I didnt know that I was going to come to this section of the book and forget everything around me, forget all the distractions I had going on, all the cares on my mind. For me in that moment, there was nothing but me and the book, me and the words, me and the characters. That scene was so well done that it made me want to do better, to inspire if I could.

I always tell myself that I want to write, that I want to delve into that world, but then I let something distract me for a moment or two, and I continue to dream and not do. I have to think that this is another moment of me doing what is right for me at the pace that is right for me. This is something I have always done in my life, and it has always worked out for me. There is no reason that this cannot be the same way, and as long as I am breathing, then I am in the right state to pursue this. I am slowly but surely finding my voice, finding the kind of pace I can write at, realizing that there will always be an audience that loves and hates your work. (Ill write for them both, and let them sort themselves out)
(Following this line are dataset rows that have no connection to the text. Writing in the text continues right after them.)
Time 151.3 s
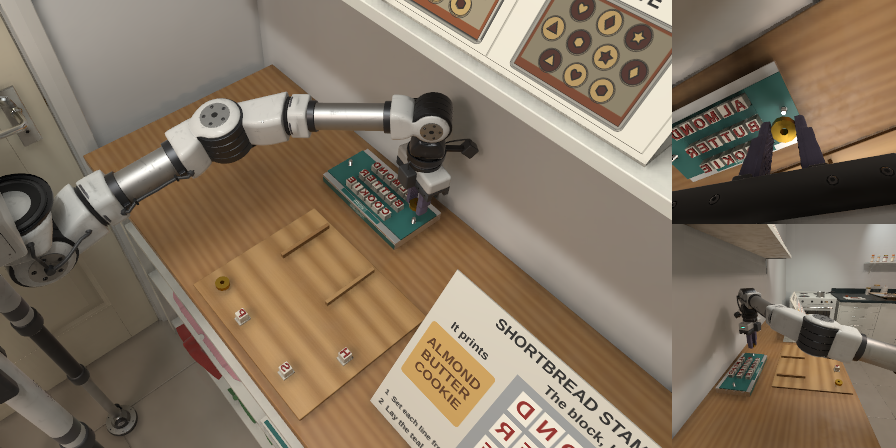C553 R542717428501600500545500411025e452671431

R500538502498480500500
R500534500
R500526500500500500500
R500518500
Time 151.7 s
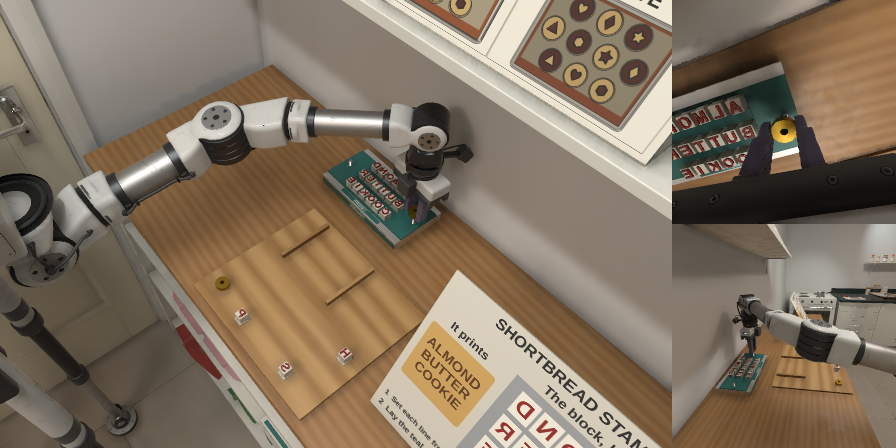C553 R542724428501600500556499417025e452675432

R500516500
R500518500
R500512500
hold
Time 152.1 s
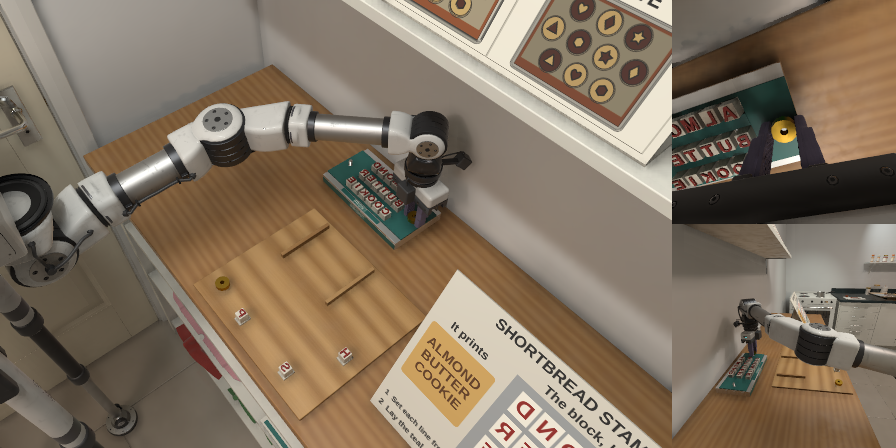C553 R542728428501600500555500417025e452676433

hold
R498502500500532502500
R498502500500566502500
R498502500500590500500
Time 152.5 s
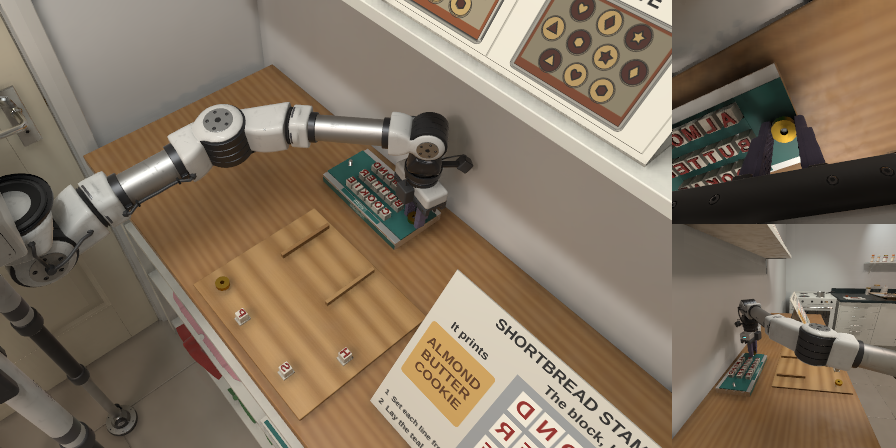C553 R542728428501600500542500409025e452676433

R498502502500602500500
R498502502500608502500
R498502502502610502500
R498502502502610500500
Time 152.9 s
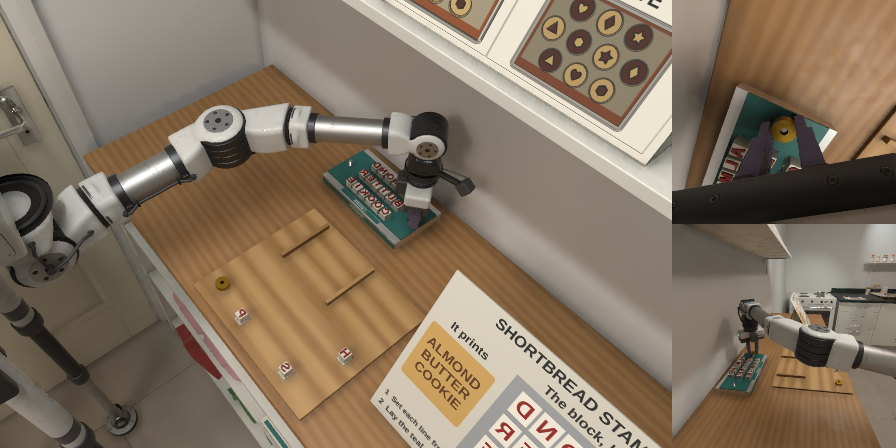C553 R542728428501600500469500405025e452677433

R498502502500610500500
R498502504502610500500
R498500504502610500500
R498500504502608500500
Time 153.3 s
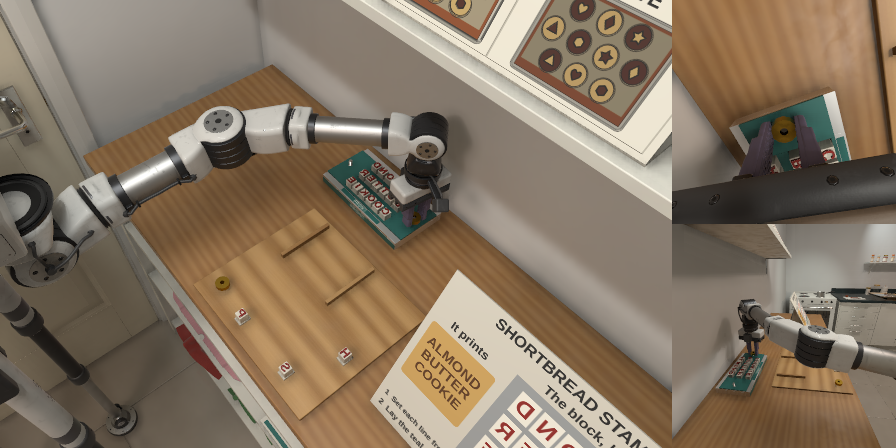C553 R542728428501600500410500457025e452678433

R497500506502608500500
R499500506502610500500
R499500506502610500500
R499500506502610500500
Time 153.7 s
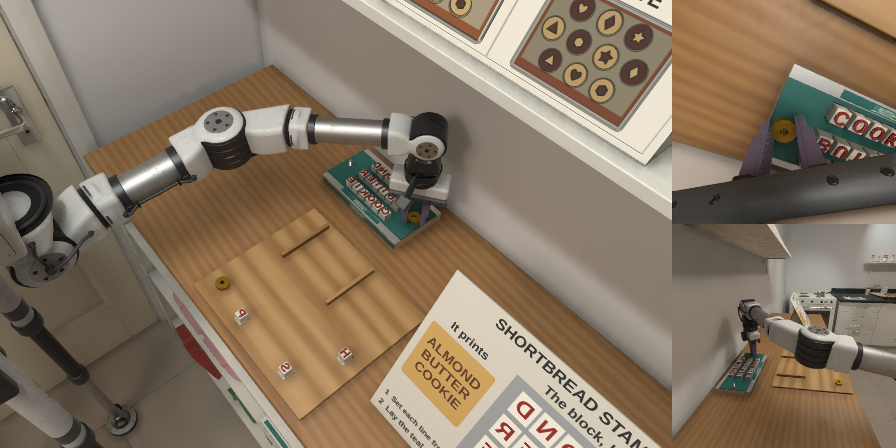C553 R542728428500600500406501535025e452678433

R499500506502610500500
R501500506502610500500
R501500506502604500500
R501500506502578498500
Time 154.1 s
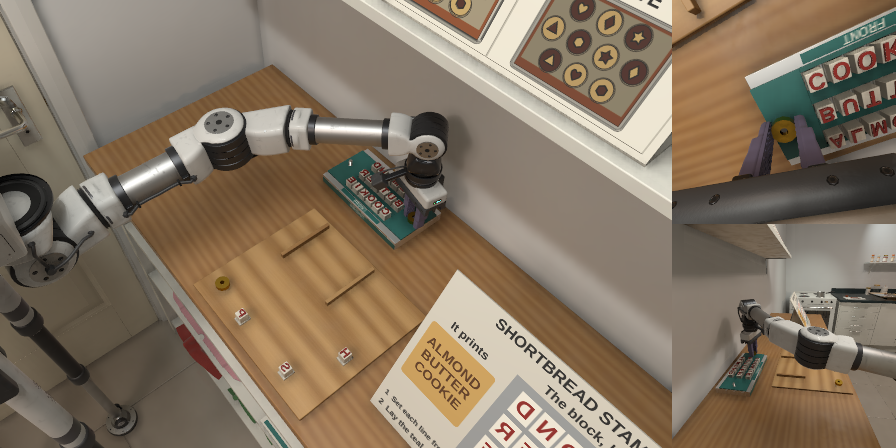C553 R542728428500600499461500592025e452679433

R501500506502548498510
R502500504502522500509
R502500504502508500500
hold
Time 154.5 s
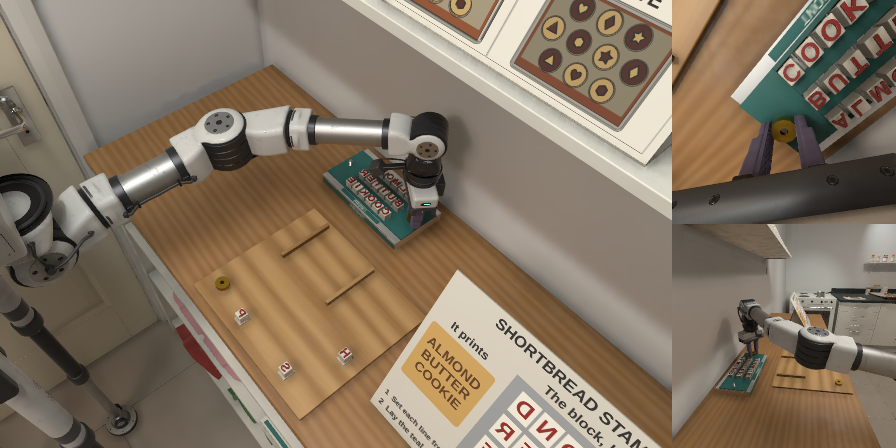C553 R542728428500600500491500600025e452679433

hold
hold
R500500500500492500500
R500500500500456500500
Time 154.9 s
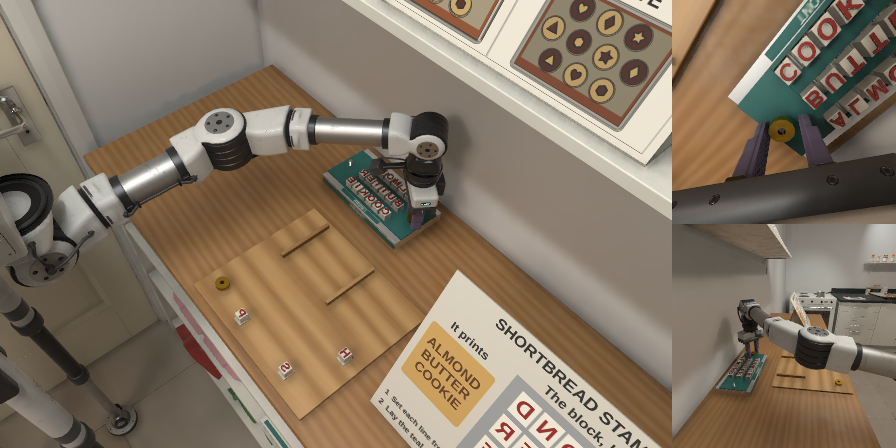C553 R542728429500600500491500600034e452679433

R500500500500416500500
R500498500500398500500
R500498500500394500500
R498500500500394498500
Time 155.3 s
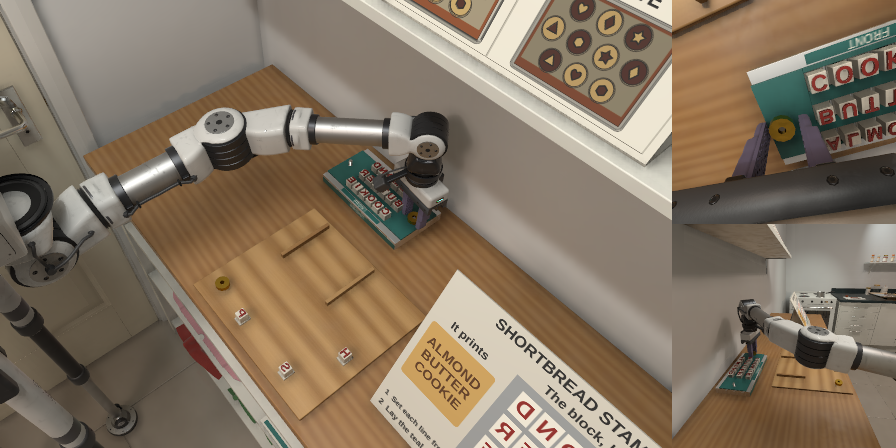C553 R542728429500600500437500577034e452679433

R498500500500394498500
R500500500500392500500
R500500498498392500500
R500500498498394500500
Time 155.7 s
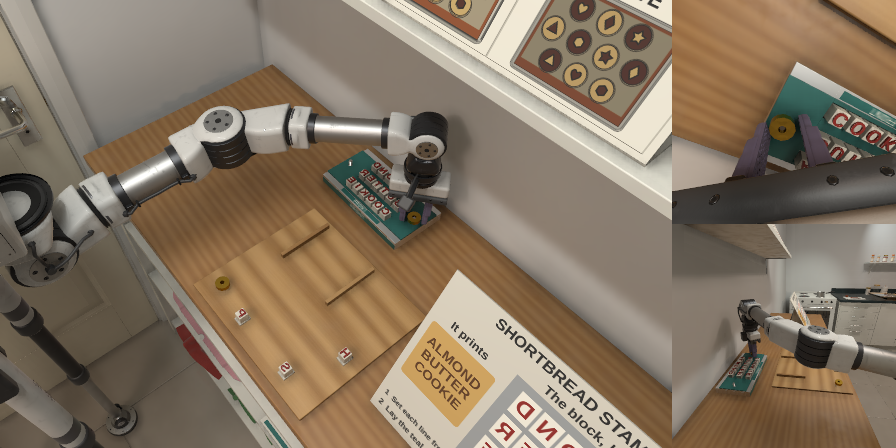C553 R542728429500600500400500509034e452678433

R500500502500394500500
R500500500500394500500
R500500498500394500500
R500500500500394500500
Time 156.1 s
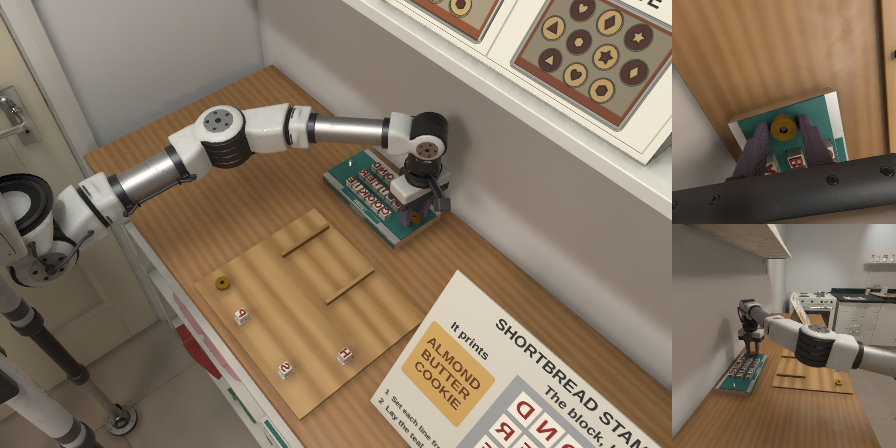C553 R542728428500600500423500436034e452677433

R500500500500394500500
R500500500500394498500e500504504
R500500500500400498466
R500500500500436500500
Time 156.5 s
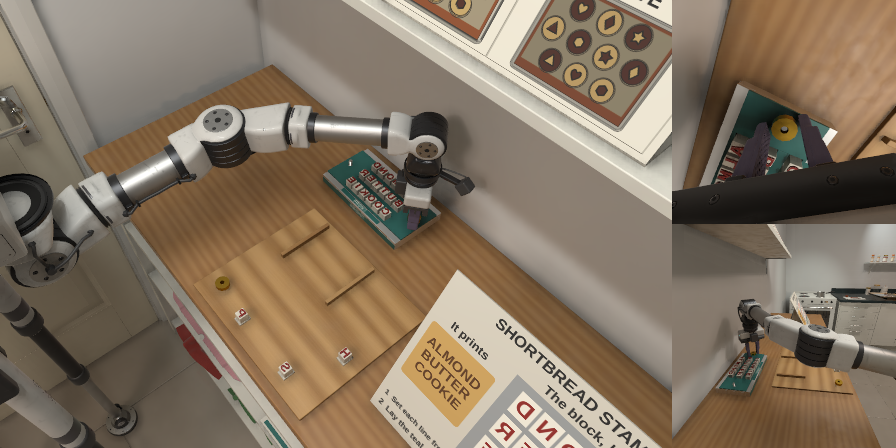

I dont feel that this is a pipe dream, I feel it is an attainable one. I do not know the manner of how it will manifest itself, and thats fine, thats part of the adventure, and I do love an adventure.

But why did I feel the need to write this blog entry? Well, its easy really, I was inspired by something that sat in front of me, and I know that I want to do the same for someone out there. Somewhere on this planet of ours, there is a person sitting unknowingly waiting for something I will create. This person, or people hopefully, has no idea that I have something in store for them, something that will touch their brain like only a few things can, something that will spur a reaction in them, something that will inspire them in some manner.

I know I have something inside me like that, and I hope that there are many somethings like that kicking around in my brain.

There has to be a reason I have spent a majority of my life thinking too much, over analyzing things, trying to find many meanings when there need only be one.

I know it cant just be my subconscious trying to drive me mad.

Right?

Nah, Im too sane for that, much, much too sane.

I think
VIEW 4 of 4 COMMENTS
kas:
ah shucks, thanks mister biggrin
Sep 4, 2012
melx:
You really should pursue writing. I often feel like I have an experience similar to the one that you describe when I read your journals. I just can never articulate how I feel as well as you do.